One of the best-performing funds by Charles Schwab, the Schwab U.S. Dividend Equity ETF (NYSEARCA:SCHD) offers an ideal blend of value and income. SCHD tracks the total return of the Dow Jones U.S. Dividend 100 Index. It invests in companies that have a steady record of increasing dividends. SCHD has a yield of 3.84% and has returned about 12.3% annually. It has an expense ratio of 0.060% and holds 103 stocks. 

Exchanging hands for $27, the fund has remained flat this year. However, it offers steady income through dividends; hence, investors must not expect high capital appreciation.

 The ETF holds some of the biggest dividend companies, like AbbVie, Chevron Corporation, Verizon Communications, Cisco Systems, and Home Depot.
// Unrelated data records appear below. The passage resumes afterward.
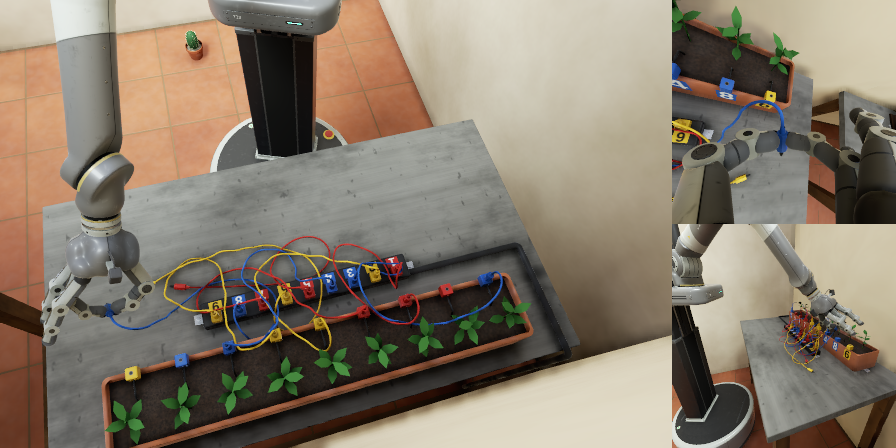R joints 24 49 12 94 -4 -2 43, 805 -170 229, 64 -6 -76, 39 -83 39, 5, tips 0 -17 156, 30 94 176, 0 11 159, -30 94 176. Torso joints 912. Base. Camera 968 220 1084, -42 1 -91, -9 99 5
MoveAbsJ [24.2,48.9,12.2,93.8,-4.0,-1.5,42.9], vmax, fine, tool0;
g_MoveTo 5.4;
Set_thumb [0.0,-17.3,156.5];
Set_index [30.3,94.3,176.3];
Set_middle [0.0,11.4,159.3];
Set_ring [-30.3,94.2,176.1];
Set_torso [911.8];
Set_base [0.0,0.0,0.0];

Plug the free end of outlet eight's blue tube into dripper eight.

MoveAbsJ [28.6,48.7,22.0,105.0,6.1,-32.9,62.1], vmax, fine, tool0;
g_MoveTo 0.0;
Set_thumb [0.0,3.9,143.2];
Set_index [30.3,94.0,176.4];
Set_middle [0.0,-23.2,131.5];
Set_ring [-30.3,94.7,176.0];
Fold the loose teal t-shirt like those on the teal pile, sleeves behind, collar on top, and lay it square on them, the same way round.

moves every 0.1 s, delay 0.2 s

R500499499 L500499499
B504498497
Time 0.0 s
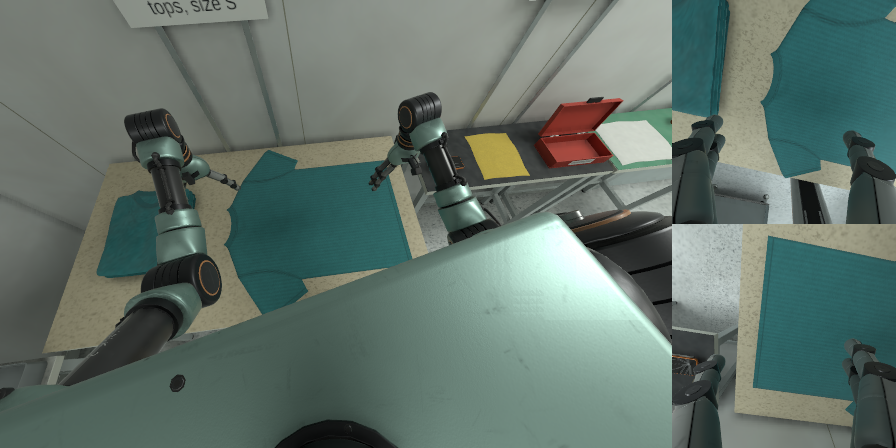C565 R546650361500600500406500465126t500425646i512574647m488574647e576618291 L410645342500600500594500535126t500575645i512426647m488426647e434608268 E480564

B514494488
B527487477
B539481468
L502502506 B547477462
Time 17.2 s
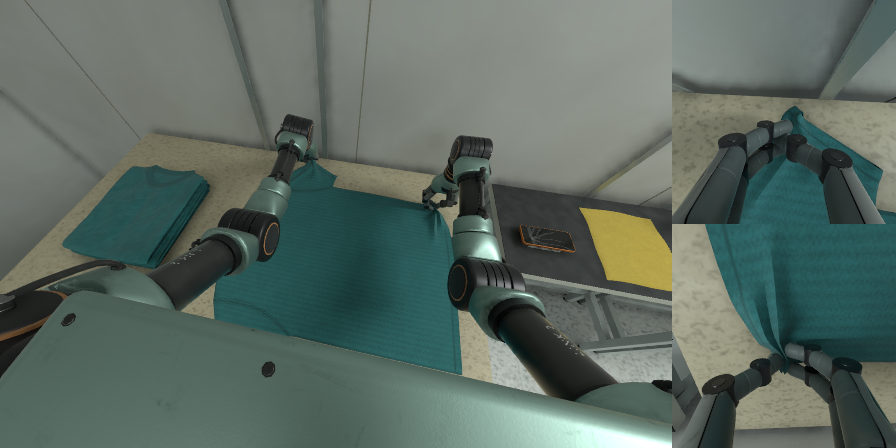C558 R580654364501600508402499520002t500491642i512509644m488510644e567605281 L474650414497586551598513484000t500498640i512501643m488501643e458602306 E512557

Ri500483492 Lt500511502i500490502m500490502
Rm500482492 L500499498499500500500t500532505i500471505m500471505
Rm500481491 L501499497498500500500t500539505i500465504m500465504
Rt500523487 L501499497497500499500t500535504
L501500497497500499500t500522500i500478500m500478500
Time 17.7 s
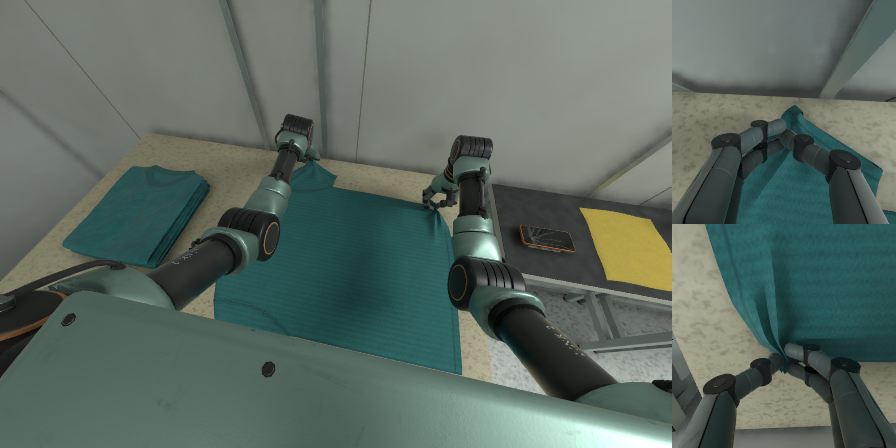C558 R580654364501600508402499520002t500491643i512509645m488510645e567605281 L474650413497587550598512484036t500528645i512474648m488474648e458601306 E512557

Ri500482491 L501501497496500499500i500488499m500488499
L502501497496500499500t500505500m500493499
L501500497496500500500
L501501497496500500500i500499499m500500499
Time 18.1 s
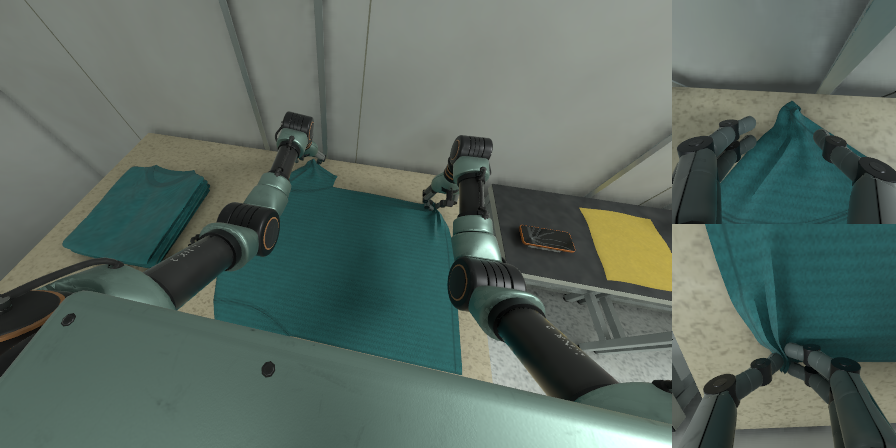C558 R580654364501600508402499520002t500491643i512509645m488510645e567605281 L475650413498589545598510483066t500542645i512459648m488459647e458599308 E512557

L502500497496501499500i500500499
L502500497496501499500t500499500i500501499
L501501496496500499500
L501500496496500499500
If you want to build a stream of passive income, SCHD won’t disappoint. 

Vanguard S&P 500 ETF

The Vanguard S&P 500 ETF (NYSEARCA:VOO) is one of the most popular and simplest funds to hold. It tracks the S&P 500 index, which consists of the 500 largest companies in the U.S. VOO holds 504 stocks and has delivered a 14.8% annualized return in the last decade. The fund has an expense ratio of 0.03%.
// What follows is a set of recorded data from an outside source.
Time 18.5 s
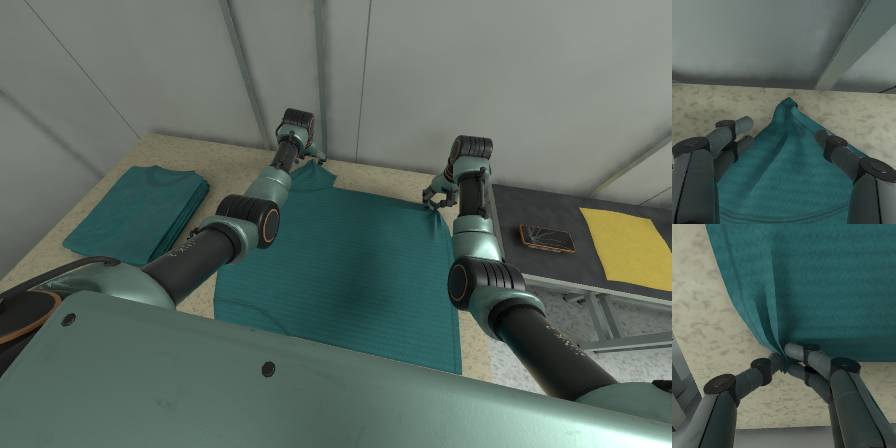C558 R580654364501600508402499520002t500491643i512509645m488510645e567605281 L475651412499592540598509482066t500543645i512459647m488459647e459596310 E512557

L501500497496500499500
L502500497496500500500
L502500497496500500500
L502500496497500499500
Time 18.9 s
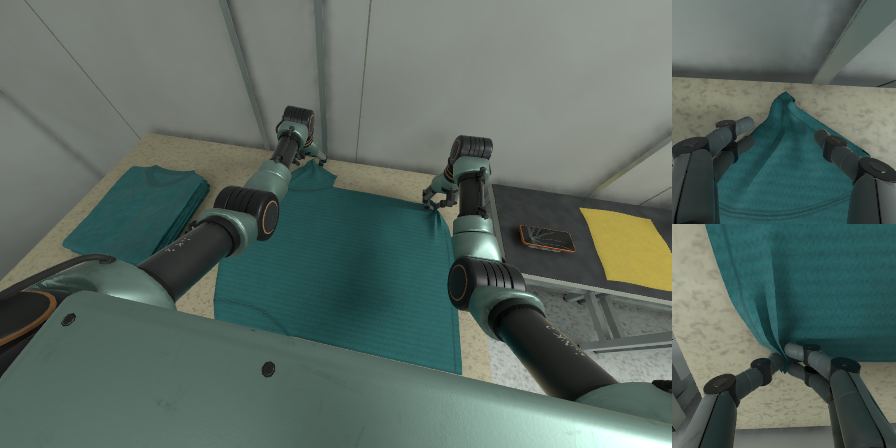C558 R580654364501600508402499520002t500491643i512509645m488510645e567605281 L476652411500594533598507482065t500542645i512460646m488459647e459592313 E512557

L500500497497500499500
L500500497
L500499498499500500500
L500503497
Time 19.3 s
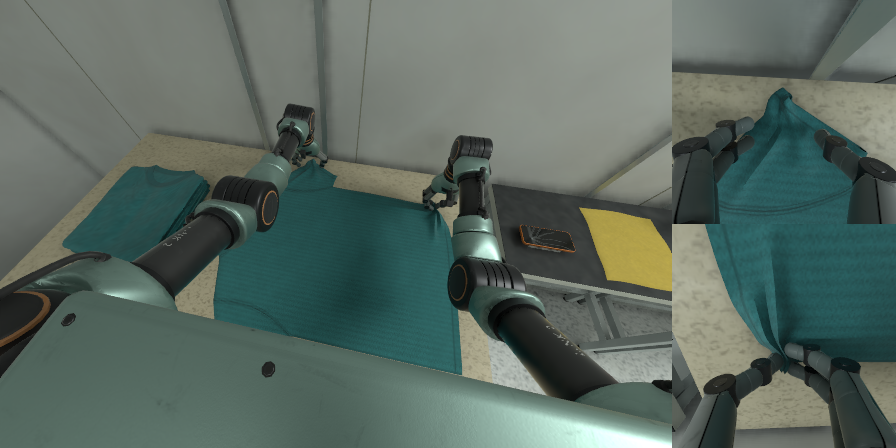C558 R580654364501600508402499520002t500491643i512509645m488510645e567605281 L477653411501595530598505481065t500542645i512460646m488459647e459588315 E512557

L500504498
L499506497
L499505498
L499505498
In 2025, VOO has smashed all records, and its assets under management currently sit at $797 billion. It has seen an inflow of over $100 billion in a year, becoming the preferred choice of investors. 

Up 14.46% year-to-date, VOO is trading for $615 and could be an ideal addition to your portfolio. It has the highest allocation in the tech sector (33.50%), followed by financials (13.80%). Its top 10 holdings include Nvidia, Microsoft, Apple, Tesla, Meta Platforms, and Broadcom. The fund has a yield of 1.16% and pays quarterly dividends.